For the Jews, however, language—specifically the letter beth—was the instrument with which God effected his Creation and therefore could not be debased, however much it was ill-used.8 The intellect, the seat of language, was humankind’s driving force, not the body, its vessel. Accordingly, Orthodox Jews believed that the concept of heroism was inextricably linked to that of spiritual courage, and the notion of “bravery with holiness” or, in Hebrew, Kiddush ha-Shem (the sanctification of God’s name) was at the root of their resistance to the Nazis. They believed that evil should not be fought physically by mortals because evil cannot be defeated through physical action: only Divine Providence can decide whether evil is to triumph or not. The true weapons of resistance were, for most Orthodox Jews, conscience, prayer, meditation, and devotion. “They believed that the reciting of a chapter of the Psalms would do more to affect the course of events than would the killing of a German—not necessarily immediately but at some point in the infinite course of relations between the Creator and His creatures.”9
Ulysses, like the other souls in Dante’s Hell, suffers a punishment that he himself has fashioned during his own limited course of his relations with his Maker. In Dante’s imagination, we, not God, are responsible for our actions and for their consequences. Dante’s world is not the world of Homer, where whimsical gods play with our human destinies for their entertainment or private purpose. God, Dante believes, has given each of us certain abilities and possibilities, but also the gift of free will, which allows us to make our own choices and assume the consequences of those choices. Even the quality of the punishment itself is, according to Dante, determined by our transgression. Ulysses is condemned to burn invisibly in the forked flame because his sin, counseling others to practice fraud, is furtive, and since he has committed it through speech, through the tongue, it is in tongues of flame that he is eternally tortured. In Dante’s Hell, every punishment has a reason.
But Auschwitz is a very different kind of hell. Soon after Levi’s arrival in the midst of a terrible winter, sick with thirst, locked up in a vast, unheated shed, he sees an icicle hanging outside the window.

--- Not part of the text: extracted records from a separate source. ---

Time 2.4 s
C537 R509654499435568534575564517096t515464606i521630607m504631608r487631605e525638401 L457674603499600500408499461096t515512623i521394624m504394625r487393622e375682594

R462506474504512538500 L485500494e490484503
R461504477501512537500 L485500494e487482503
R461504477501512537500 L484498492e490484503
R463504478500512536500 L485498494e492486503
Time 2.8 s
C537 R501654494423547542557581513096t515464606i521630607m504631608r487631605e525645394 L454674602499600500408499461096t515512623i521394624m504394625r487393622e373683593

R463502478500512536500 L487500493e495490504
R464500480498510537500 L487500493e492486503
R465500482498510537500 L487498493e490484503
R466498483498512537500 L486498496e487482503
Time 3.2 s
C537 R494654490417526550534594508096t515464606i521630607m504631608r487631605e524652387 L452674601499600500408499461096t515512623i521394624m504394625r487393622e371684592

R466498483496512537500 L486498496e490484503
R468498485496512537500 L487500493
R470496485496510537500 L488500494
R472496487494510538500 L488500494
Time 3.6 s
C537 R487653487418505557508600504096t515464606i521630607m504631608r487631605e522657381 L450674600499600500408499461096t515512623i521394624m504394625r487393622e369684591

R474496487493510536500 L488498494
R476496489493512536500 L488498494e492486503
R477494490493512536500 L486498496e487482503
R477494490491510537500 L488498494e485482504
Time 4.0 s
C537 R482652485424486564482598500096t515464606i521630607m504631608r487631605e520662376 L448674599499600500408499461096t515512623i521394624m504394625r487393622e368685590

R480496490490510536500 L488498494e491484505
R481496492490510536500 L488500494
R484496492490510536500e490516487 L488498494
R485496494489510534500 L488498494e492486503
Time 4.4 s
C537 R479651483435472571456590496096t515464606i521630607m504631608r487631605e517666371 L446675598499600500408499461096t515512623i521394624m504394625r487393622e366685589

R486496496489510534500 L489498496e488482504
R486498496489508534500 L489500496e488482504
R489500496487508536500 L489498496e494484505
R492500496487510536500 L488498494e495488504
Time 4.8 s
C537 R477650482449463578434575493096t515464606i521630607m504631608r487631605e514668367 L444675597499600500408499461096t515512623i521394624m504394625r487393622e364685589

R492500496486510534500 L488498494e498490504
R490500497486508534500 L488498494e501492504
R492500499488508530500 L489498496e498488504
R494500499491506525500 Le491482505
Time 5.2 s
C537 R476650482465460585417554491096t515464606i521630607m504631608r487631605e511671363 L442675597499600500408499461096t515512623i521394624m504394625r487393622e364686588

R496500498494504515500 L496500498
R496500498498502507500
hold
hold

He sticks out a hand and breaks the icicle off, but a guard snatches it from him, throws it away, and pushes Levi back into his place. “Warum?” asks Levi in his poor German, “Why?” “Hier ist kein warum,” the guard replies, “Here is no why.”10 This infamous response is the essence of the Auschwitz hell: in Auschwitz, unlike in Dante’s realm, there is no “Why.”
In the seventeenth century, the German poet Angelus Silesius, trying to speak of the beauty of a rose, wrote, “Die Rose ist ohne warum,” “The rose is without why.”11 This, of course, is a different “why”: the “why” of the rose lies merely beyond the descriptive capabilities of language, but not beyond language’s epistemological scope. Auschwitz’s “why” is beyond both. To understand this, we must, like Levi and like Dante, remain stubbornly curious because our relationship to language is always a dissatisfying one. To put our experience into words again and again falls short of our aim: language is too poor to conjure up experience fully: it disappoints us when the events are happy and pains us when they are not. For Dante, “to tell it as it was is hard,” and yet he says he must attempt to do so, “to address the good I found there.” But, as Beatrice tells him, “will and instrument among mortals . . . are unequally feathered in their wings.”12 Try as Dante might and try as we, so much less gifted, might to assert our will, the instrument of language creates its own semantic field.
That semantic field is always a multilayered one because our relationship to language is always a relationship with the past as well as with the present and the future. When we use words, we are making use of the experience accumulated before our time in words; we are making use of the multiplicity of meanings stored in the syllables we employ to render our reading of the world comprehensible to ourselves and others. The uses that have preceded our own nourish and alter, sustain and undermine our present use: whenever we speak, we speak in voices, and even the first-person singular is in fact plural. And when we speak with tongues of fire, many of those tongues are ancient flames.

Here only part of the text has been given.